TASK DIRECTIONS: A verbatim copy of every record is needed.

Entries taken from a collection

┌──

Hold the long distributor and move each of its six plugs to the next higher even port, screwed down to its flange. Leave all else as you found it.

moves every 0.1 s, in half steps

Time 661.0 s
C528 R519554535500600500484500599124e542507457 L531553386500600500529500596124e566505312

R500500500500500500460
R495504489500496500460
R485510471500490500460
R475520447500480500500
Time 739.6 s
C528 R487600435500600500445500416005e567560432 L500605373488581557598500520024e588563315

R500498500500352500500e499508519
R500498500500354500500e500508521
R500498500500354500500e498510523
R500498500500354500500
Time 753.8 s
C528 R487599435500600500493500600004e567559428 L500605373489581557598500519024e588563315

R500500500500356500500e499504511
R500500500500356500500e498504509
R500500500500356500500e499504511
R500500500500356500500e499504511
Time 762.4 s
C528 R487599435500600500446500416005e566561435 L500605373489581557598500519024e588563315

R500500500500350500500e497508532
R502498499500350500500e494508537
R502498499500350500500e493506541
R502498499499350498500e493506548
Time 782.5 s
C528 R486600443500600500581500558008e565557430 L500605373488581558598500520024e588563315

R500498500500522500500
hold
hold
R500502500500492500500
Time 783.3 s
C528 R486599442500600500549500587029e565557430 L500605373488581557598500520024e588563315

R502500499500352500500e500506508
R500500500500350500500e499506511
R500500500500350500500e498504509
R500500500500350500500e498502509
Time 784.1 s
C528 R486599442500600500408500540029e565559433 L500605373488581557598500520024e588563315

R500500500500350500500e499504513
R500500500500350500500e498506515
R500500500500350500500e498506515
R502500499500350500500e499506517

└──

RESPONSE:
Hold the long distributor and move each of its six plugs to the next higher even port, screwed down to its flange. Leave all else as you found it.

moves every 0.1 s, in half steps

Time 661.0 s
C528 R519554535500600500484500599124e542507457 L531553386500600500529500596124e566505312

R500500500500500500460
R495504489500496500460
R485510471500490500460
R475520447500480500500
Time 739.6 s
C528 R487600435500600500445500416005e567560432 L500605373488581557598500520024e588563315

R500498500500352500500e499508519
R500498500500354500500e500508521
R500498500500354500500e498510523
R500498500500354500500
Time 753.8 s
C528 R487599435500600500493500600004e567559428 L500605373489581557598500519024e588563315

R500500500500356500500e499504511
R500500500500356500500e498504509
R500500500500356500500e499504511
R500500500500356500500e499504511
Time 762.4 s
C528 R487599435500600500446500416005e566561435 L500605373489581557598500519024e588563315

R500500500500350500500e497508532
R502498499500350500500e494508537
R502498499500350500500e493506541
R502498499499350498500e493506548
Time 782.5 s
C528 R486600443500600500581500558008e565557430 L500605373488581558598500520024e588563315

R500498500500522500500
hold
hold
R500502500500492500500
Time 783.3 s
C528 R486599442500600500549500587029e565557430 L500605373488581557598500520024e588563315

R502500499500352500500e500506508
R500500500500350500500e499506511
R500500500500350500500e498504509
R500500500500350500500e498502509
Time 784.1 s
C528 R486599442500600500408500540029e565559433 L500605373488581557598500520024e588563315

R500500500500350500500e499504513
R500500500500350500500e498506515
R500500500500350500500e498506515
R502500499500350500500e499506517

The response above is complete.